Meski demikian, yang niscaya bahwa strategi dan taktik tersebut dinilai sangat jitu dalam menghadapi gempuran kolonial Belanda yang memiliki pasukan serta senjata sangat lengkap. Ia memandang bahwa “cara yang negatif” boleh-boleh saja dilakukan asalkan untuk meraih “tujuan yang aktual”.
Jika dirunut pada konteks fatwa kontemporer, anutan seperti itu kedengarannya lebih erat dengan komunisme yang juga menghalalkan segala cara. Semangat usaha Teuku Umar dalam menghadapi kolonialisme Belanda yang pada akhirnya mendorong pemikiran semacam itu.
Kepahlawanan Teuku Umar
Kepahlawanan Teuku Umar dapat dilihat dari keberhasilan dirinya dalam menghadapi lawan. Sebagai teladan, pada tanggal 14 Juni 1886, Ia pernah menyerang kapal Hok Centon, milik Belanda.
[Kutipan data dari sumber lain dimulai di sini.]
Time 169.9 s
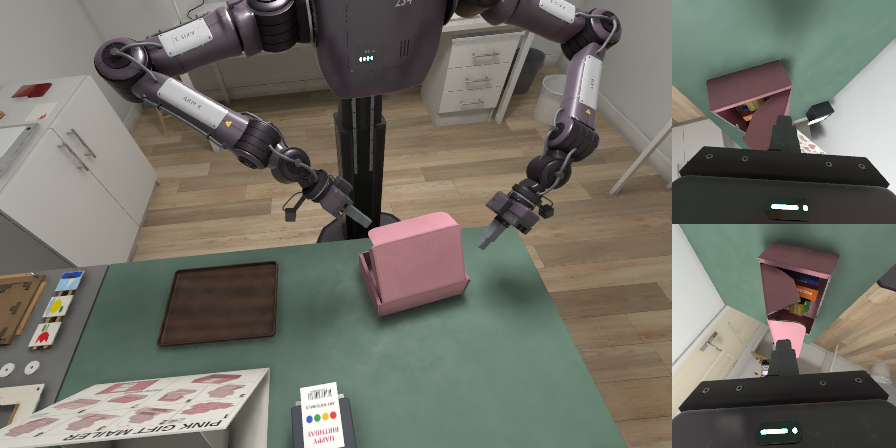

Kapal tersebut berhasil dikuasai pasukan perlawanan Aceh. Nahkoda kapalnya, Hans (asal Denmark) tewas dan kapal diserahkan kepada Belanda dengan meminta tebusan sebesar 25.000 ringgit. Keberanian tersebut sangat dikagumi oleh rakyat Aceh.
Karya yang lain ialah berupa keberhasilannya saat mendapatkan banyak senjata selaku hasil dari pengkhianatan dirinya kepada Belanda.
Penghargaan Teuku Umar
Berdasarkan SK Presiden No. 087/TK/1973 tanggal 6 November 1973, Teuku Umar dianugerahi gelar Pahlawan Nasional.
Nama Teuku Umar juga diabadikan selaku nama jalan di sejumlah kawasan di tanah air, salah satunya yang populer yaitu terletak di Menteng, Jakarta Pusat. Selain itu, namanya juga diabadikan sebagai nama sebuah lapangan di Meulaboh, Aceh Barat.